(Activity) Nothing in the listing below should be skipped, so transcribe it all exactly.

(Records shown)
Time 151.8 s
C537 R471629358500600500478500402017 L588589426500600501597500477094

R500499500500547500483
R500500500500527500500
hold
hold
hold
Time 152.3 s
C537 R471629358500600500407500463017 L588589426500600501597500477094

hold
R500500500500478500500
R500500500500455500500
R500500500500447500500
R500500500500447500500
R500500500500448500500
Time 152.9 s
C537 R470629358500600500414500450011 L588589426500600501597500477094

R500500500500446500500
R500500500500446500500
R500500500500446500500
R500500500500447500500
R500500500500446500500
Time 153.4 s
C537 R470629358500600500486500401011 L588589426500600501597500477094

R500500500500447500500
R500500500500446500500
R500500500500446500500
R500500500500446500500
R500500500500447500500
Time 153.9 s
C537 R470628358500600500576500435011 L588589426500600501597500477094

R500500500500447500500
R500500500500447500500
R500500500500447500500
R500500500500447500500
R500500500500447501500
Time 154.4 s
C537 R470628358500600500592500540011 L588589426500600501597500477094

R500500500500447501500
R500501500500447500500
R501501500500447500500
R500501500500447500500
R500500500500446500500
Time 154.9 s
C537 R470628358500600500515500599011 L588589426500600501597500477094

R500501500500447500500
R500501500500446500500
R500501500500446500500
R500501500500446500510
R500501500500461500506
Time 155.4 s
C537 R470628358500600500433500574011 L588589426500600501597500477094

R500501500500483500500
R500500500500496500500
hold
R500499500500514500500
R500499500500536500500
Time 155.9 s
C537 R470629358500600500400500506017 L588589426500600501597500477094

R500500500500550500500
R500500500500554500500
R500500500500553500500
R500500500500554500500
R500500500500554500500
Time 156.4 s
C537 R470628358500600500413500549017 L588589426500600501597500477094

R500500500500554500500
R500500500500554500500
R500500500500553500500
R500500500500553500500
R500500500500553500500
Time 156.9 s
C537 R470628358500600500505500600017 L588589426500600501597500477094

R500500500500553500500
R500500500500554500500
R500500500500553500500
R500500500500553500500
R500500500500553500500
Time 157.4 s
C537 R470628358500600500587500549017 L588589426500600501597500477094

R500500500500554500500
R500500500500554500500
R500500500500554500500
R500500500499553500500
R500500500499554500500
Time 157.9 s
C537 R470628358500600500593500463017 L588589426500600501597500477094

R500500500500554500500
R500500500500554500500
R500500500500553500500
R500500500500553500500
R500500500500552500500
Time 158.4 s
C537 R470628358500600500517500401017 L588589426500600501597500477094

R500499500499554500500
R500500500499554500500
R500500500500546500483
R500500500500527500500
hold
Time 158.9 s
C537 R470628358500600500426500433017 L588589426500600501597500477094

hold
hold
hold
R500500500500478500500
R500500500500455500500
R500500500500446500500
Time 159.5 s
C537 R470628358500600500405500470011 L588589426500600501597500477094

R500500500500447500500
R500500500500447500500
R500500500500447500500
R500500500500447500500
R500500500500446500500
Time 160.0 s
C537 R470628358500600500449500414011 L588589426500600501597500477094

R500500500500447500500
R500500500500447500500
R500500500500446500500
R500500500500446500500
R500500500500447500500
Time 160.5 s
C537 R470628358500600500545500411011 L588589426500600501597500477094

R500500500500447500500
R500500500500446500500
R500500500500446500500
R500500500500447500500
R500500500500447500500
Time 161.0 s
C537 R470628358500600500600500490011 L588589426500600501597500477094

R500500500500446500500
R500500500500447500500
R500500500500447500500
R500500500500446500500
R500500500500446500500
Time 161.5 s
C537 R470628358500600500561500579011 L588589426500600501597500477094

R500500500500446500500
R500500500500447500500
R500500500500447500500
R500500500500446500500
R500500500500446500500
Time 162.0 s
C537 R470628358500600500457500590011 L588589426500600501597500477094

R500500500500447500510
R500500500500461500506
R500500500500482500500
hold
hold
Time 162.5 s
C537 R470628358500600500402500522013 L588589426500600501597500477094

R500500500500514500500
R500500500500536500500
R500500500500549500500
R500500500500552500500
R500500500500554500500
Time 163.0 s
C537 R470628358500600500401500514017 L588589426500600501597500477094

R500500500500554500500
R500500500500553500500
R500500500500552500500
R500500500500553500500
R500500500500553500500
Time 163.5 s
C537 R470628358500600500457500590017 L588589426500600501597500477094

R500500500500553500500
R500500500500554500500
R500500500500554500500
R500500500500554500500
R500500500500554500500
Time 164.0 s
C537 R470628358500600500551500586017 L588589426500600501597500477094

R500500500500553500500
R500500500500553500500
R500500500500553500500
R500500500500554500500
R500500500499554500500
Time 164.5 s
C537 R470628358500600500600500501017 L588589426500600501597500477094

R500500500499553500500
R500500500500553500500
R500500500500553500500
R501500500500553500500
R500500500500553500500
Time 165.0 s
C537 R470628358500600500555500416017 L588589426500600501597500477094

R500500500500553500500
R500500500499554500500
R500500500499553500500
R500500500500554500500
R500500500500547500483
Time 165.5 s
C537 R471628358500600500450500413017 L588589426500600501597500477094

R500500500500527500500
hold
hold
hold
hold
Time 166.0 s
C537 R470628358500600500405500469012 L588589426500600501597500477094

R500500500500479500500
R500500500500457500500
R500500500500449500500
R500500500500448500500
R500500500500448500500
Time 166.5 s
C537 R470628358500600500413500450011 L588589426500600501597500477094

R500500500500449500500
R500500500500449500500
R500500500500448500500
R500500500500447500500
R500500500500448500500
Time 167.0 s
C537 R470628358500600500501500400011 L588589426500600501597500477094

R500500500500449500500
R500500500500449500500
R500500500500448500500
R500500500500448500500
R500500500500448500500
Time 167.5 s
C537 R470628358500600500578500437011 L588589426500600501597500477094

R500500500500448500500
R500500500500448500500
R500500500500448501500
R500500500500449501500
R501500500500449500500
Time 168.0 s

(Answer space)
Time 151.8 s
C537 R471629358500600500478500402017 L588589426500600501597500477094

R500499500500547500483
R500500500500527500500
hold
hold
hold
Time 152.3 s
C537 R471629358500600500407500463017 L588589426500600501597500477094

hold
R500500500500478500500
R500500500500455500500
R500500500500447500500
R500500500500447500500
R500500500500448500500
Time 152.9 s
C537 R470629358500600500414500450011 L588589426500600501597500477094

R500500500500446500500
R500500500500446500500
R500500500500446500500
R500500500500447500500
R500500500500446500500
Time 153.4 s
C537 R470629358500600500486500401011 L588589426500600501597500477094

R500500500500447500500
R500500500500446500500
R500500500500446500500
R500500500500446500500
R500500500500447500500
Time 153.9 s
C537 R470628358500600500576500435011 L588589426500600501597500477094

R500500500500447500500
R500500500500447500500
R500500500500447500500
R500500500500447500500
R500500500500447501500
Time 154.4 s
C537 R470628358500600500592500540011 L588589426500600501597500477094

R500500500500447501500
R500501500500447500500
R501501500500447500500
R500501500500447500500
R500500500500446500500
Time 154.9 s
C537 R470628358500600500515500599011 L588589426500600501597500477094

R500501500500447500500
R500501500500446500500
R500501500500446500500
R500501500500446500510
R500501500500461500506
Time 155.4 s
C537 R470628358500600500433500574011 L588589426500600501597500477094

R500501500500483500500
R500500500500496500500
hold
R500499500500514500500
R500499500500536500500
Time 155.9 s
C537 R470629358500600500400500506017 L588589426500600501597500477094

R500500500500550500500
R500500500500554500500
R500500500500553500500
R500500500500554500500
R500500500500554500500
Time 156.4 s
C537 R470628358500600500413500549017 L588589426500600501597500477094

R500500500500554500500
R500500500500554500500
R500500500500553500500
R500500500500553500500
R500500500500553500500
Time 156.9 s
C537 R470628358500600500505500600017 L588589426500600501597500477094

R500500500500553500500
R500500500500554500500
R500500500500553500500
R500500500500553500500
R500500500500553500500
Time 157.4 s
C537 R470628358500600500587500549017 L588589426500600501597500477094

R500500500500554500500
R500500500500554500500
R500500500500554500500
R500500500499553500500
R500500500499554500500
Time 157.9 s
C537 R470628358500600500593500463017 L588589426500600501597500477094

R500500500500554500500
R500500500500554500500
R500500500500553500500
R500500500500553500500
R500500500500552500500
Time 158.4 s
C537 R470628358500600500517500401017 L588589426500600501597500477094

R500499500499554500500
R500500500499554500500
R500500500500546500483
R500500500500527500500
hold
Time 158.9 s
C537 R470628358500600500426500433017 L588589426500600501597500477094

hold
hold
hold
R500500500500478500500
R500500500500455500500
R500500500500446500500
Time 159.5 s
C537 R470628358500600500405500470011 L588589426500600501597500477094

R500500500500447500500
R500500500500447500500
R500500500500447500500
R500500500500447500500
R500500500500446500500
Time 160.0 s
C537 R470628358500600500449500414011 L588589426500600501597500477094

R500500500500447500500
R500500500500447500500
R500500500500446500500
R500500500500446500500
R500500500500447500500
Time 160.5 s
C537 R470628358500600500545500411011 L588589426500600501597500477094

R500500500500447500500
R500500500500446500500
R500500500500446500500
R500500500500447500500
R500500500500447500500
Time 161.0 s
C537 R470628358500600500600500490011 L588589426500600501597500477094

R500500500500446500500
R500500500500447500500
R500500500500447500500
R500500500500446500500
R500500500500446500500
Time 161.5 s
C537 R470628358500600500561500579011 L588589426500600501597500477094

R500500500500446500500
R500500500500447500500
R500500500500447500500
R500500500500446500500
R500500500500446500500
Time 162.0 s
C537 R470628358500600500457500590011 L588589426500600501597500477094

R500500500500447500510
R500500500500461500506
R500500500500482500500
hold
hold
Time 162.5 s
C537 R470628358500600500402500522013 L588589426500600501597500477094

R500500500500514500500
R500500500500536500500
R500500500500549500500
R500500500500552500500
R500500500500554500500
Time 163.0 s
C537 R470628358500600500401500514017 L588589426500600501597500477094

R500500500500554500500
R500500500500553500500
R500500500500552500500
R500500500500553500500
R500500500500553500500
Time 163.5 s
C537 R470628358500600500457500590017 L588589426500600501597500477094

R500500500500553500500
R500500500500554500500
R500500500500554500500
R500500500500554500500
R500500500500554500500
Time 164.0 s
C537 R470628358500600500551500586017 L588589426500600501597500477094

R500500500500553500500
R500500500500553500500
R500500500500553500500
R500500500500554500500
R500500500499554500500
Time 164.5 s
C537 R470628358500600500600500501017 L588589426500600501597500477094

R500500500499553500500
R500500500500553500500
R500500500500553500500
R501500500500553500500
R500500500500553500500
Time 165.0 s
C537 R470628358500600500555500416017 L588589426500600501597500477094

R500500500500553500500
R500500500499554500500
R500500500499553500500
R500500500500554500500
R500500500500547500483
Time 165.5 s
C537 R471628358500600500450500413017 L588589426500600501597500477094

R500500500500527500500
hold
hold
hold
hold
Time 166.0 s
C537 R470628358500600500405500469012 L588589426500600501597500477094

R500500500500479500500
R500500500500457500500
R500500500500449500500
R500500500500448500500
R500500500500448500500
Time 166.5 s
C537 R470628358500600500413500450011 L588589426500600501597500477094

R500500500500449500500
R500500500500449500500
R500500500500448500500
R500500500500447500500
R500500500500448500500
Time 167.0 s
C537 R470628358500600500501500400011 L588589426500600501597500477094

R500500500500449500500
R500500500500449500500
R500500500500448500500
R500500500500448500500
R500500500500448500500
Time 167.5 s
C537 R470628358500600500578500437011 L588589426500600501597500477094

R500500500500448500500
R500500500500448500500
R500500500500448501500
R500500500500449501500
R501500500500449500500
Time 168.0 s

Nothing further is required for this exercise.